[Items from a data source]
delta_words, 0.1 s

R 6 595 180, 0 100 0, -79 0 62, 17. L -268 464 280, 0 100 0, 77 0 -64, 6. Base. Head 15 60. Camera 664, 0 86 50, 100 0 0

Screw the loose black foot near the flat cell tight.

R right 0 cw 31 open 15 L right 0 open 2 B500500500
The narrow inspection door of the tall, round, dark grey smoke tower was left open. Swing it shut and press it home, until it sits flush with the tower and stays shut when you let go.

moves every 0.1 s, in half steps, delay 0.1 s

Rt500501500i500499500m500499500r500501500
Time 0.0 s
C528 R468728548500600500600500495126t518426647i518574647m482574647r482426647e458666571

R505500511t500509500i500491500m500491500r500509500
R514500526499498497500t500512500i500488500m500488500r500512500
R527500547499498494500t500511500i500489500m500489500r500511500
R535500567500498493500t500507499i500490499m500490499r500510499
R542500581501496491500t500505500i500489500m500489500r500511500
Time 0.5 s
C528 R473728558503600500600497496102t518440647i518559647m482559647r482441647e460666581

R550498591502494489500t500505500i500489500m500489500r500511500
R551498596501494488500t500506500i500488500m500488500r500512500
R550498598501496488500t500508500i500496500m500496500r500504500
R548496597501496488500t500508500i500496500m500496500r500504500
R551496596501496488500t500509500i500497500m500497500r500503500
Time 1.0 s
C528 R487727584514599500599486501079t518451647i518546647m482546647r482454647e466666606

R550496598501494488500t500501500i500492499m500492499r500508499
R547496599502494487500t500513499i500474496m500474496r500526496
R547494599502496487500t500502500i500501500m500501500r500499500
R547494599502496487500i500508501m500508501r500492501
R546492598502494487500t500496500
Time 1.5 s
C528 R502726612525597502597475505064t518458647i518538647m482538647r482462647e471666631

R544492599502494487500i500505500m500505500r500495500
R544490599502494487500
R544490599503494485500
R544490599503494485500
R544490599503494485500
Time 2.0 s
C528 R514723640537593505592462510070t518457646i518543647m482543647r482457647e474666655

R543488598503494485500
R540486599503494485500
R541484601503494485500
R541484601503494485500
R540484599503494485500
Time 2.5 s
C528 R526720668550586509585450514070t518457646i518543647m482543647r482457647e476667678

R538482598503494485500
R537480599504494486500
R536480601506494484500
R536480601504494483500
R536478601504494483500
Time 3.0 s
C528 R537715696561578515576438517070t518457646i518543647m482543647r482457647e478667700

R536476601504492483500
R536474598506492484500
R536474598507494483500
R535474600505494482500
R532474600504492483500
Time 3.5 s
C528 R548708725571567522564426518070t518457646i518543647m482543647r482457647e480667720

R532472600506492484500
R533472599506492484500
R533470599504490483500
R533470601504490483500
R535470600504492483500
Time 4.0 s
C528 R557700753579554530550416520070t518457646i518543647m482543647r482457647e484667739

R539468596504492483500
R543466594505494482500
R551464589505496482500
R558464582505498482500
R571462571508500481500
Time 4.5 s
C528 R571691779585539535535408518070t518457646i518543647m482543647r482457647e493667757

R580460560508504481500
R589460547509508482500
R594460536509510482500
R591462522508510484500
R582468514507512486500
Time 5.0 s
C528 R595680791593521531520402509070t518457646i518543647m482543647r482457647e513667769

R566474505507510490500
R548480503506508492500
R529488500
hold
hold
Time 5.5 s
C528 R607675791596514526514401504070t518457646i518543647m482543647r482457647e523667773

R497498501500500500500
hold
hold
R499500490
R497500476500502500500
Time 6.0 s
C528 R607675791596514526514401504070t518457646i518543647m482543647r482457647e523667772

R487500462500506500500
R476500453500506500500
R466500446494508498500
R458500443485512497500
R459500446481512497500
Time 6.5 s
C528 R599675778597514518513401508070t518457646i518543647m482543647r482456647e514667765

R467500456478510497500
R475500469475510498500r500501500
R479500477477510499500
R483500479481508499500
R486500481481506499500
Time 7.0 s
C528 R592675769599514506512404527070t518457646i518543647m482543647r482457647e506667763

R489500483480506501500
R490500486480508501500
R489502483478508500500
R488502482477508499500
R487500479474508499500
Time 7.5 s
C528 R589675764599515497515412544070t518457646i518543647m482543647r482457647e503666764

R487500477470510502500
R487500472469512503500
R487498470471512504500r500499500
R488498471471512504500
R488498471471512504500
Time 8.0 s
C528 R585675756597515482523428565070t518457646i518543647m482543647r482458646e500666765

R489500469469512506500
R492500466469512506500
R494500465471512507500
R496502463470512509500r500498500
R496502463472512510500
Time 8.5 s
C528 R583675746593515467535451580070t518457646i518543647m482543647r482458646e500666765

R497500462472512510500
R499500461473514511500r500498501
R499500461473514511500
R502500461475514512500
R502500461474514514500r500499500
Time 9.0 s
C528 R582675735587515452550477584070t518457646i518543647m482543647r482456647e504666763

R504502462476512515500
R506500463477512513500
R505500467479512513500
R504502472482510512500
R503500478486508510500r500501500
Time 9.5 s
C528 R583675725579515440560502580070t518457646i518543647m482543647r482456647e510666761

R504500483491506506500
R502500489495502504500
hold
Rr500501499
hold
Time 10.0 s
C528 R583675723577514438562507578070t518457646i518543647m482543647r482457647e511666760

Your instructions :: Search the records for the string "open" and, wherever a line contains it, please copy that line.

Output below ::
R right 0 cw 31 open 15 L right 0 open 2 B500500500
The narrow inspection door of the tall, round, dark grey smoke tower was left open. Swing it shut and press it home, until it sits flush with the tower and stays shut when you let go.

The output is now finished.